Katie Burke:Yeah. I think it just depends. I mean, like, that's his way of doing it, and I think and, you know, I wonder and I also wonder, because his main career is in carving decoys. I wonder if he's like, oh, you know, in this, I don't want to do a duck. Like yeah.
Katie Burke:I deal with ducks all day. I don't this and this, I don't want to.
Scot Storm:Right. Right. I hear the best.
Katie Burke:So but I always I but that emotion I think that people get from the outdoors and with wildlife art, that is something that's so specific to outdoors men and women that you see like, I think that's such an emotional like, you're talking about, like, when people see their duck hole and stuff like that. I think that's that's such a big part of it, being able to connect to those spaces.
Scot Storm:Mhmm. Yeah. Right.
Katie Burke:Alright. So let's take a quick break, and then we'll be right back.

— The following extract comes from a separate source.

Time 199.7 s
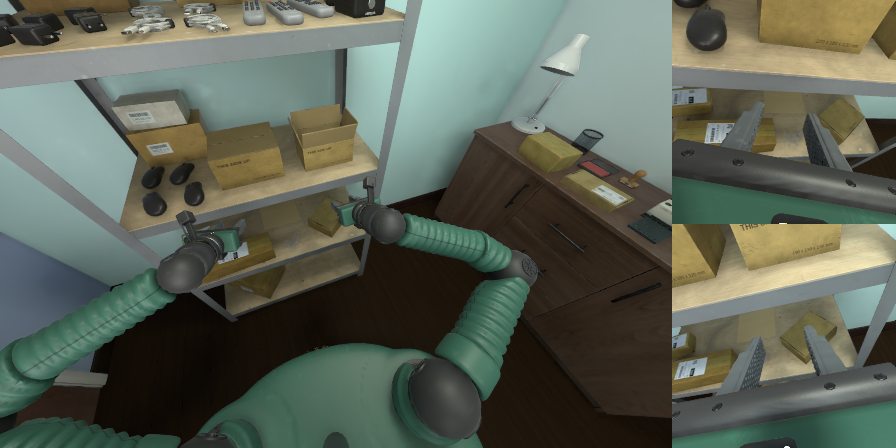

VO:Whiskey. After these messages.
Katie Burke:I'm here with Scott, and I wanna come back cause we kind of went off in the weeds there for a little bit before the break, so I want to come back and which happens, that's that's the best part about the podcast. So I want to go back to talk about because we right before we went to break, we talked a little about, you know, your process of learning. And since we're coming up, I'm guessing are you entering the duck stamp this year? Are you or can you?
Scot Storm:Yes. Yes.
Katie Burke:I can
Scot Storm:I can enter it?
Katie Burke:Because your last you won it oh, yeah. And when did you win it last? 2019? It was
Scot Storm:'19 Okay. '20 Okay. Season.
Katie Burke:Yeah. So it's three years, right, that you're not allowed to. Is that correct?
Scot Storm:Correct. Okay.
Katie Burke:Yeah.
Scot Storm:Yeah.
Katie Burke:So with that coming up, I guess my question has to do kind of with your process with stamp competitions in general because I know, like, I've talked to a few people. I I've talked to Joe Hoffman, and I've talked to Adam Graham a couple times, and I know that there's, like and I'm not saying to give your secrets away, but I know there's a science to those those competitions. And what I'm really asking is how from a younger artist of winning mean, you won early, like well, 2005 is your first win. So how have you kind of
Scot Storm:yeah.
Katie Burke:To for the federal. Like, how have you kind of perfected or if you I don't know about perfected, but have worked to kind of train your painting to for these competitions. I know they're a big part of being a wildlife artist, so of entering them because, I mean, it's it's a big source of income as well for you. So, like, how does how have you changed your painting or, like, to kind of for those competitions? And how does that differ from your regular work?
Scot Storm:I I would answer the last question first. The difference between the the duck stamp competitions or any conservation art type competition is there's so much more time that goes in because because you are competing against, as in the federal, the best wildlife artists in the country in my mind, you have you have to have the anatomy dead on. I mean, you can't come in there with an extra feather in the in the wing, or you've gotta you've gotta have you can't paint a duck in molt when it's in the middle of wintertime, or, you know, you've gotta you've gotta have everything right as far as environment, as far as anatomy.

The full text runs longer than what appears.